Under the ERM framework: \(h = \hat{h}_{\text{ERM}}\), the estimation error can be bound by complexity error: \(\sup_{h \in \mathcal{H}} | R(h) - \hat{R}(h)|\)

\[\begin{aligned}R(\hat{h}_{\text{ERM}}) - R(h^*) &\leq (R(\hat{h}_{\text{ERM}}) - \hat{R}(\hat{h}_{\text{ERM}})) + (\hat{R}({h}_{\text{ERM}}) - \hat{R}(h^*)) + (\hat{R}(h^*) - R(h^*)) \\ &= 2\sup_{h \in \mathcal{H}} |R(h) - \hat{R}(h)| \end{aligned}\]

The complexity error can be bound by Rademacher complexity, which is further bound by VC dimension, covering number, Dudley integral etc

2.1. Approximation Theory

This subsection is related to the approximation error:

\[|R(h^*) - R^*|\]

Theorem (universal approximation) MLP are universal approximators. This paper is one of the paper proving this statement

boolean function

An MLP is a universal boolean function

It can represent a given function only if it is sufficiently wide and sufficiently deep. Sometimes the depth can be traded off for exponential growth of width

Optimal width and depth depends on the number of variables and the complexity of the Boolean function

continuous function

Neural network with relu activation can approximate a random continous function. The approximation is achieved by connecting many piecewise linear functions. Intuitively, 1 neuron can provide at least 1 linear piecewise, which might be increased significantly in the deep layer.

In the case of 1 layer shallow network to approxmiate a random L-Lipshitz function, we can break the domain into \(O(L/\epsilon)\) piecewise linear function where \(\epsilon\) is the maximum tolerance.

In the case of deep neural network, we can build following blocks to approximate any random function

  • \(y=x^2\) can be efficiently approximated by deep networks
  • \(y=x_1 x_2\) can be built from previous block
  • \(y=x^n\) can be built from the second block
  • A random polynomial can be built from the 3rd block
  • Any random continous function can be approximated by the Weierstrass approximation theorem

2.2. Generalization Theory

This subsection is related to the estimation error or its bound (complexity error)

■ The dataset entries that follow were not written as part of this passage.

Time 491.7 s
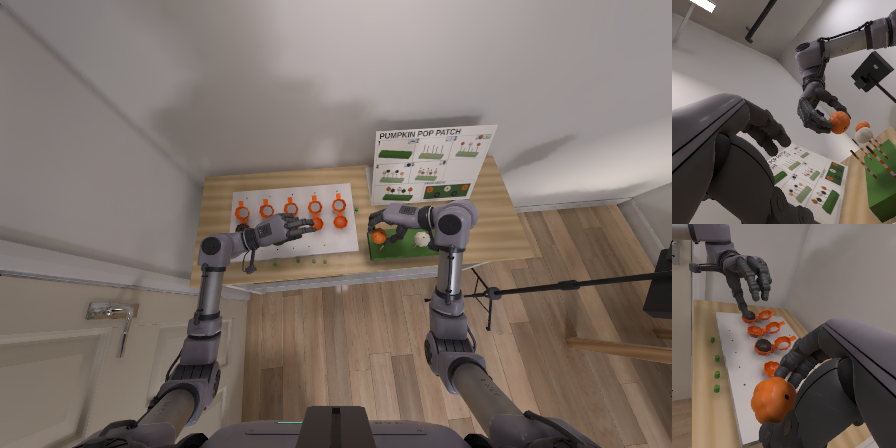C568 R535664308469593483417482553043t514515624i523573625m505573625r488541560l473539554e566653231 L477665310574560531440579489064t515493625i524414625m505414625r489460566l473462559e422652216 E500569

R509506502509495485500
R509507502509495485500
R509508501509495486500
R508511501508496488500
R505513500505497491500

\[\sup_{h \in \mathcal{H}} |R(h) - \hat{R}(h)|\]

One traditional bound of this is by the Dudley's integral

\[\sup_{h \in \mathcal{H}} |R(h) - \hat{R}(h)| = O(\frac{1}{\sqrt{n}} \int_0^\infty \sqrt{\log N_\delta} d\delta)\]

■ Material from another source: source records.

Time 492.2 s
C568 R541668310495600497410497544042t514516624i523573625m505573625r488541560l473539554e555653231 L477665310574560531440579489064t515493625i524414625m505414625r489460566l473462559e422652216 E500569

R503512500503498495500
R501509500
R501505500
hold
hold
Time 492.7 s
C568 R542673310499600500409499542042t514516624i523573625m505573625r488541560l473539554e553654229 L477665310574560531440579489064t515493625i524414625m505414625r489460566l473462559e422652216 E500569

In neural network, the rate wrt to the number of parameter \(W\) and number of layer \(L\) is

\[\sup_{h \in \mathcal{H}} |R(h) - \hat{R}(h)| = O(\sqrt{\frac{W \log L}{n}})\]

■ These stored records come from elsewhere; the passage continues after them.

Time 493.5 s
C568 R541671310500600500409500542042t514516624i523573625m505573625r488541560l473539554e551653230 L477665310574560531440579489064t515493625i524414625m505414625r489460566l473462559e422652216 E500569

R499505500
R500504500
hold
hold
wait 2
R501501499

This bound shows larger parameter and layer leads to larger estimation error, which contradicts with the current trend of large models with large parameters.

A few modern directions to interpret the neural network's generalization ability are:

2.2.1. Implicit Regularization

Neural networks can be regularized implicitly in many forms,

For example, by the learning algorithms:

Model (SGD for linear model) For linear models, SGD always converges to a solution with small norm.

Model (SGD for matrix factorization) gradient descent on factorization converges to the minimum nuclear norm solution.

2.2.2. PAC Bayes

2.2.3. Double Descent

Model (double descent) overparameterizing over a threshold makes the model smoother (low norm)

double descent

3. Representation Learning

Check this chapter of deep learning book

3.1. Discrete Representation

Model (cross entropy, NLL + softmax) Let \(t\) denote the correct label, \(z\) denote logits, then \(y = softmax(z)\), cross entropy optimizes the negative loglikelihood

\[l = -\log P(t | z)\]

Taking the derivative leads to a simplified form:

\[\frac{\partial{l}}{\partial z} = y - t\]

However, cross-entropy have several generalization shortcomings such as

  • lack of robustness to noisy labels
  • poor margins.

3.2. Continuous Representation

3.2.1. Classical Metric Learning

Check the first part of this slide

Metric learning learns a distance function \(D(x, x'; \theta)\) using datasets such as \(\mathcal{S} = \{ (x_i, x_j): x_i, x_j\text{ are similar} \}, \mathcal{D} = \{ (x_i, x_j): x_i, x_j\text{ are not similar} \}, \mathcal{R} = \{ (x_i, x_j, x_k): x_i\text{ is more similar to } x_j\text{ than to } x_k \}\)

The goal is to solve the optimization problem with some loss function \(l\) and regularization \(reg\)

\[\text{argmin}_\theta [ l(\theta, \mathcal{S}, \mathcal{D}, \mathcal{R}) + reg(\theta)]\]

Distance (Mahalanobis) A classical linear metric learning is to learn a matrix \(L\)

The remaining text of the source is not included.